Thank you, Jamie! It was the params piece that I was missing. That clarification will help me SOOO much.

Now my concern is that all of the PrevEMA5 values are either NaN or 39.178706 - which makes me think it's not calculating correctly, or better worded- as expected.

For example: if I run EMA5 on '2015-05-04', AAPL has an EMA5 value of 129.061398 --- this is what I would expect to see from PrevEMA5 when run on '2015-05-05', but instead I'm getting 35.001484. (EDIT: I'm using a 0.94 decay_rate)

Is it possible that data[-1] isn't actually what I'm needing?

Nice distinction between 'expected' and 'correct'!

In this case, however, you're right to use 'correct'. You should actually be using data[:-1] (the : means everything up to the last (-1) index). You also want to extend the window_length to be 6. I made those changes in this version of the notebook.

I hope this helps.

Thank you, Jamie! This helps immensely.
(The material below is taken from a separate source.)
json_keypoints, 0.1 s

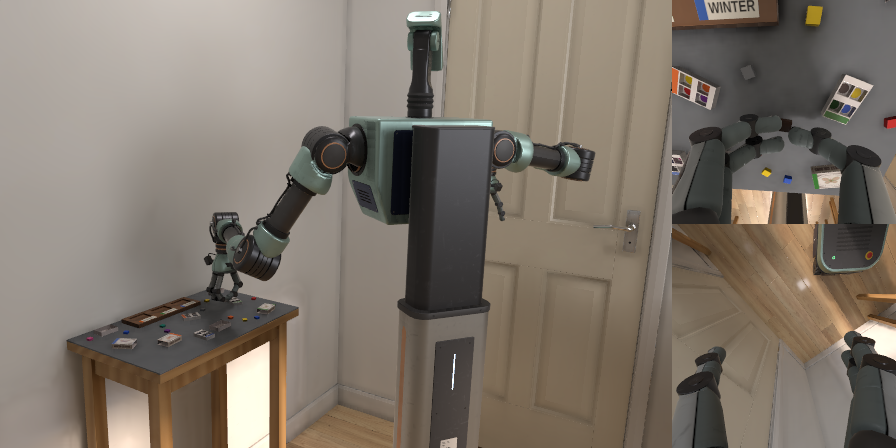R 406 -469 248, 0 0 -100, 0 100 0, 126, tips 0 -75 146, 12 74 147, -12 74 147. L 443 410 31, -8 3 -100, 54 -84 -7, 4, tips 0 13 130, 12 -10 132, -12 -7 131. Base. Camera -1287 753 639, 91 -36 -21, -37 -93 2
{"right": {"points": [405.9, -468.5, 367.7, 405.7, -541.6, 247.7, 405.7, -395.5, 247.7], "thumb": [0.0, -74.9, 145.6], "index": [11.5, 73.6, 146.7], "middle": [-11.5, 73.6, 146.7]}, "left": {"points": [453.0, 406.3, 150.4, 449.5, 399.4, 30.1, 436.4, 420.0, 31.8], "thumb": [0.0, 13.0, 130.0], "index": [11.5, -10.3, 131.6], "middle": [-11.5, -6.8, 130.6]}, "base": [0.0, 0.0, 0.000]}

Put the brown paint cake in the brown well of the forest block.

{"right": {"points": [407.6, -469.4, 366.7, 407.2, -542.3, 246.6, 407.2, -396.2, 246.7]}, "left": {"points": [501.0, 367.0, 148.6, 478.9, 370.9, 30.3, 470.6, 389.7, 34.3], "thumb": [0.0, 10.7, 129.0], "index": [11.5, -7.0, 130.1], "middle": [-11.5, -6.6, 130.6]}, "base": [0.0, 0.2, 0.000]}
It all makes sense to me know, so hopefully I should be able to run with this new understanding and start building some solid pipelines. I'm sure I'll be back with more questions soon, but this should get me on my feet and running.

I went ahead and expanded the date range a little, and screened it down to just 3 stocks to verify that the results were what I was expecting, and they absolutely are. Thank you again!